Ryan, my starboard neighbor, was an underwater repairman for Paramount Studios whose own terrier was being bullied by that same pitbull. One day while Taylor was away, he drilled eight holes into the hull of his boat and within hours it sunk and was being dragged out by the coast guard. There was a warrant out for Taylor, so when he came home not only did he find his home being towed away, but several LAPD officers waiting to take him out.

Jason was a different story.

Tall, overweight, Republican, and a total sweetheart. He moved in on our strip after the whole Taylor debacle and was waaaay more low-profile. He enamored everyone with his generous behavior and was immediately well-taken by the dock.

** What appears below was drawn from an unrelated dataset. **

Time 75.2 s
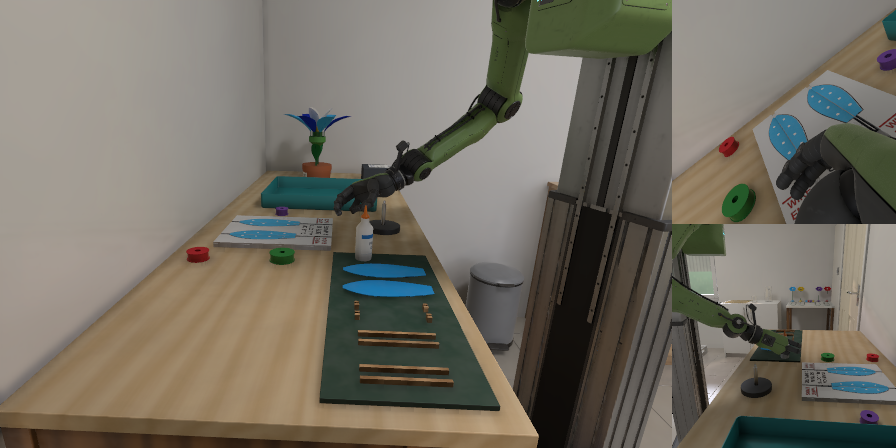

For instance, I had come back from my wedding in Costa Rica and my wife and I decided to have the LA reception on my boat, though I no longer lived there. He felt so bad about being out of the loop in my personal affairs, he rented a high-powered watercraft cleaner to shine up my boat for the party and assisted in everything, from handing out hors’d oeuvres to helping the elderly guests up the dock ramp. Charmed our families, the whole bit. Then, when it was time for the kids to play in the evening, he busted out with his primo Columbian cocaine and set it up on my table. And I don’t mean like a taste for everyone. I mean, like Scarface. A huge pile and railed up lines the size of Brazilian caterpillars!

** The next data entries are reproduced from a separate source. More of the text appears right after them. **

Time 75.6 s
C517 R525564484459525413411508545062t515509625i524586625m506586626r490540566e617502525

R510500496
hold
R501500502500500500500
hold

Several months later, we got a horrible phone call from Rob, the Doors vato, who told me Jason was found dead in his boat. An overdose. The boy was just too big to be messin’ with that much toot. Huge loss. Big heart.

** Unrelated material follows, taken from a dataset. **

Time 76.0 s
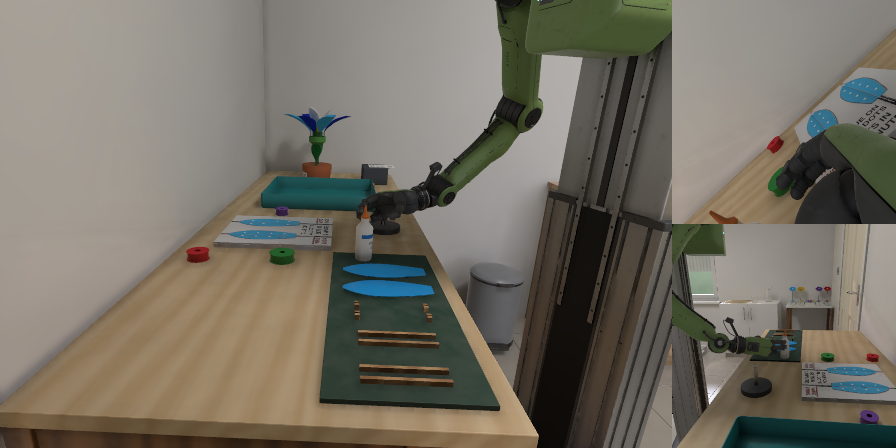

As far as waterfront property in LA, people think Santa Monica, Malibu, Pac Pal, whatever. But the boat lifestyle in Marina Del Rey is easily the most colorful and vibrant. Regardless of the portrayals I just carried out, it can be the quietest corner of the city. A well-kept secret of low-rent and spectacular So-Cal living. My sailboat, the SS Nipple, still remains my Westside getaway. Where I can be alone and daydream, or I can bring my family and let it all out on a sunny afternoon.